IL SUDAFRICA E GLI SPETTRI ETNICI DELLA CRISI
Nelson Mandela l’aveva chiamato «il lungo cammino verso la libertà». Sapeva che sarebbe stato anche tortuoso e accidentato. Non lo immaginava (quasi) infinito.
Il suo Sudafrica è finito nel gorgo della violenza e della quasi ingovernabilità. Una crisi che rischia di diventare la più grave di sempre. A Sharpeville, il 21 marzo del 1961, una manifestazione contro l’apartheid, il regime di segregazione razziale, provocò 69 morti.

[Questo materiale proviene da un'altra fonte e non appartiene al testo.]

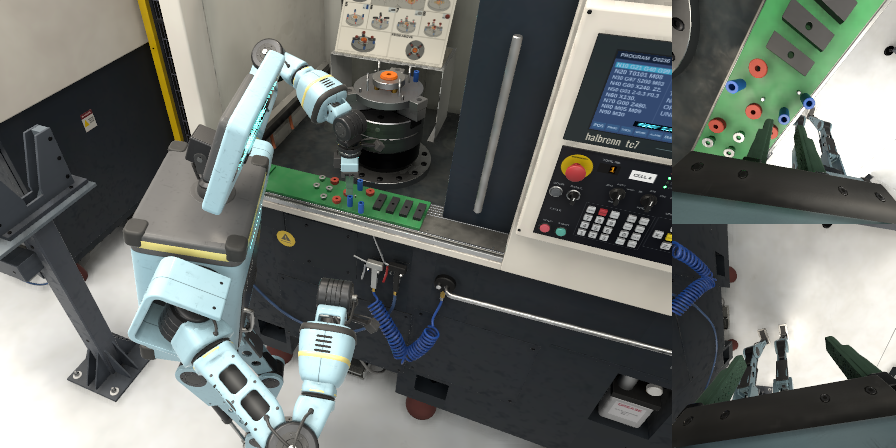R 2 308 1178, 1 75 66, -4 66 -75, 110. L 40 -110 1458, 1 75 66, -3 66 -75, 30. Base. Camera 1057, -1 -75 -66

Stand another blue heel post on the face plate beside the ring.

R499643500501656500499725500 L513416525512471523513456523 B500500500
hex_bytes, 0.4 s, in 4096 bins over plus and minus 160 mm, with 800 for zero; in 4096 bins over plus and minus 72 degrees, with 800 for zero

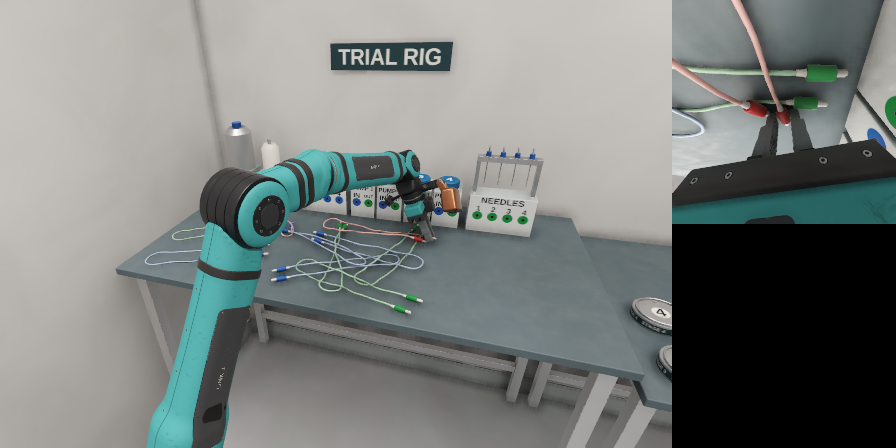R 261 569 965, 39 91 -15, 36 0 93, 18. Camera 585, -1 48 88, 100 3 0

I disordini di questi giorni nel KwaZulu-Natal ne contano già più di 200. Desmond Tutu aveva coniato per il Sudafrica il nome di Rainbow Nation (la Nazione Arcobaleno) per la capacità di tenere insieme i tanti popoli che vivono nel Paese. E sono addirittura 11 le lingue ufficiali riconosciute dalla Costituzione, una delle più avanzate e moderne del mondo. Ma discriminazioni e divisioni restano. Accentuate, in questi ultimi mesi, dallo tsunami della pandemia. Un uragano che fa vacillare le fragili infrastrutture del Sudafrica. La rivolta nel nome di Jacob Zuma, l’ex presidente incarcerato di etnia zulu, sono il segnale inquietante di quanto contino ancora tanto, troppo, le appartenenze etniche. Affiorano i retaggi di un passato dal quale Mandela aveva spesso messo in guardia. Il Sudafrica che è riuscito a fare i conti con la tragedia dell’apartheid, rimuovendo i macigni dell’odio e della vendetta con l’arma di una riconciliazione saggia e intelligente, fatica a trovare pace dentro casa. Gli eredi di Nelson Mandela sono apparsi via via più sbiaditi e l’attuale presidente Cyril Ramaphosa appare debole e persino impaurito. I mestatori del torbido paventano scenari apocalittici. Ma il Sudafrica non è lo Zimbabwe, il vicino confinante, regredito a livelli di povertà inimmaginabili. Risuona ancora la filosofia di Mandela, quell’ubuntu che ha fatto di un Paese lacerato una Nazione compatta. Nonostante tutto.